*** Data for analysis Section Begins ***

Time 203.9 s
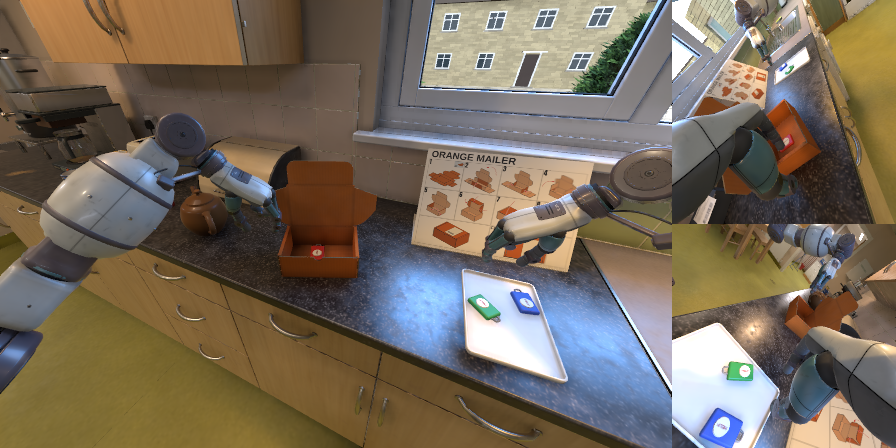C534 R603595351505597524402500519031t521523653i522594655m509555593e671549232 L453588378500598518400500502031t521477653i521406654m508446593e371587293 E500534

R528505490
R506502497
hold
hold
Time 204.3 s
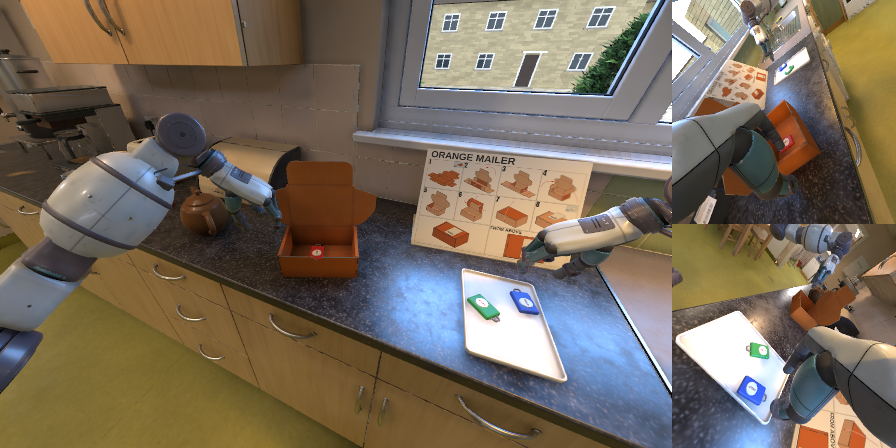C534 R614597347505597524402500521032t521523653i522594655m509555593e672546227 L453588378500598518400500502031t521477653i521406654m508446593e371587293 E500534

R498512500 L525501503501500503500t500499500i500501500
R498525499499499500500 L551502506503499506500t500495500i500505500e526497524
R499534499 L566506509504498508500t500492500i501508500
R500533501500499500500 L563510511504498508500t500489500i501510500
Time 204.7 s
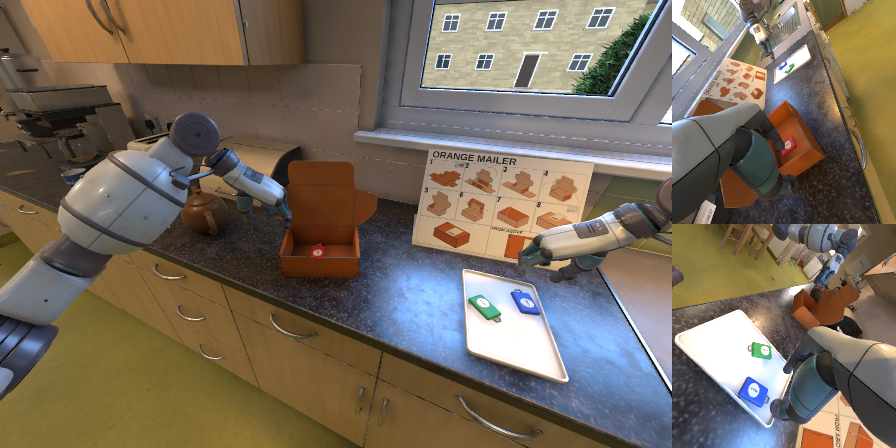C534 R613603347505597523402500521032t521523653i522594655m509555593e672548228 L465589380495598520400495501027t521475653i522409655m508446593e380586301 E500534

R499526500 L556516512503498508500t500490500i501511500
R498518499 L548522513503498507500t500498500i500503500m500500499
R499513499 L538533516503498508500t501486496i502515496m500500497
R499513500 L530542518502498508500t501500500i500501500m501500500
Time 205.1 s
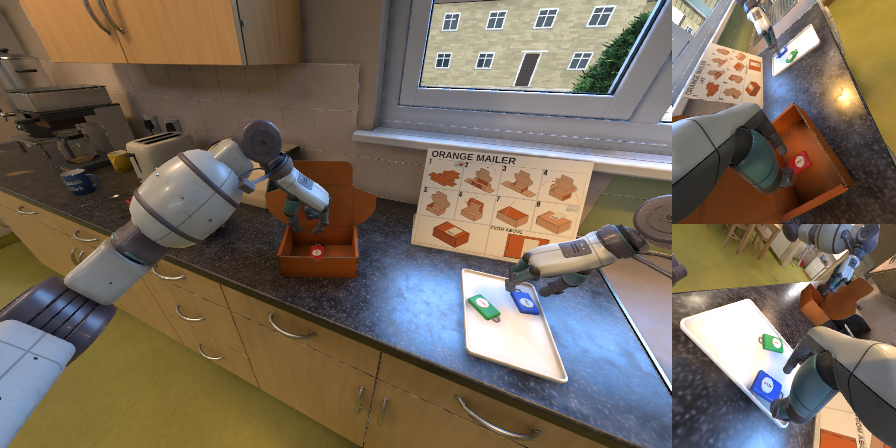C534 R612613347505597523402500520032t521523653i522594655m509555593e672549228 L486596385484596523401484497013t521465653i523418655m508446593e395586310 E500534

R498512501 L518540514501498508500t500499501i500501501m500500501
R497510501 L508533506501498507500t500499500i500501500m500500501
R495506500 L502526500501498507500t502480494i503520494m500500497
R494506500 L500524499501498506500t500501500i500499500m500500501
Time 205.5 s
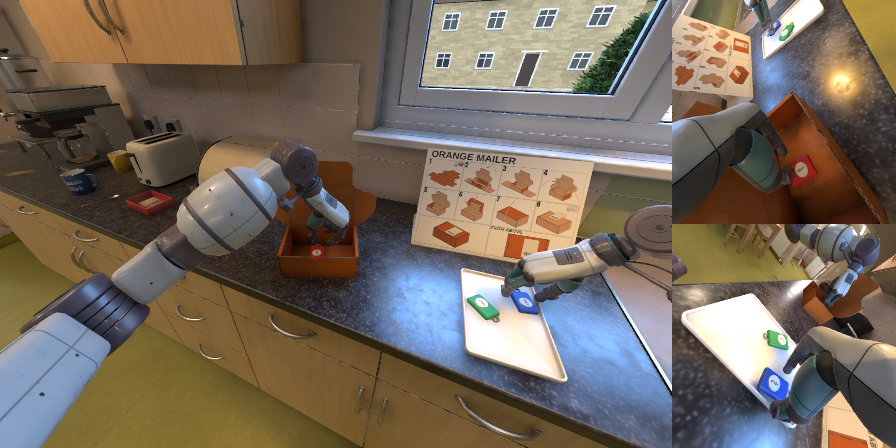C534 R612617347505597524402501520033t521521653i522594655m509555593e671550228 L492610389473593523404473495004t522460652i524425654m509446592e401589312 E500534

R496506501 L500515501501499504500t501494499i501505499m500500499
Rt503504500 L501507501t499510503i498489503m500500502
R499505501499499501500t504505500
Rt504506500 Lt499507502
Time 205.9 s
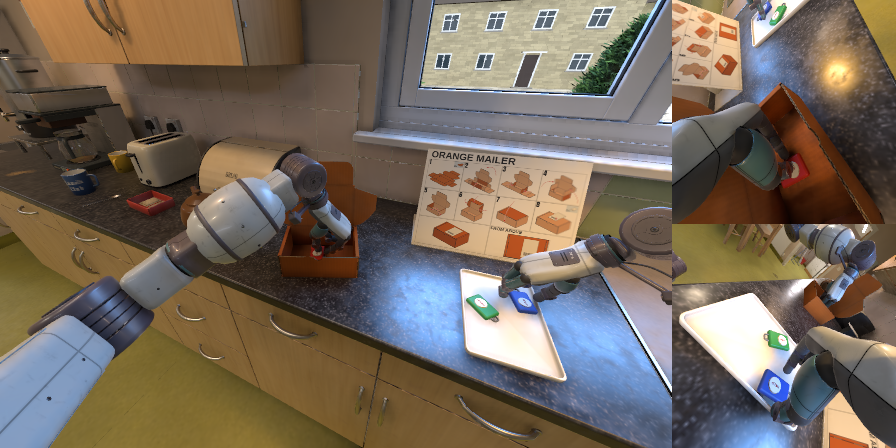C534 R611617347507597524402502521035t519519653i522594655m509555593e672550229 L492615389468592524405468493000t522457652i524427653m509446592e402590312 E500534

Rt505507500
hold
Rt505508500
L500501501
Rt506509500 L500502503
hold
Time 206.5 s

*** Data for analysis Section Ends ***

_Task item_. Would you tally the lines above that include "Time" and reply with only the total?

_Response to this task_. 7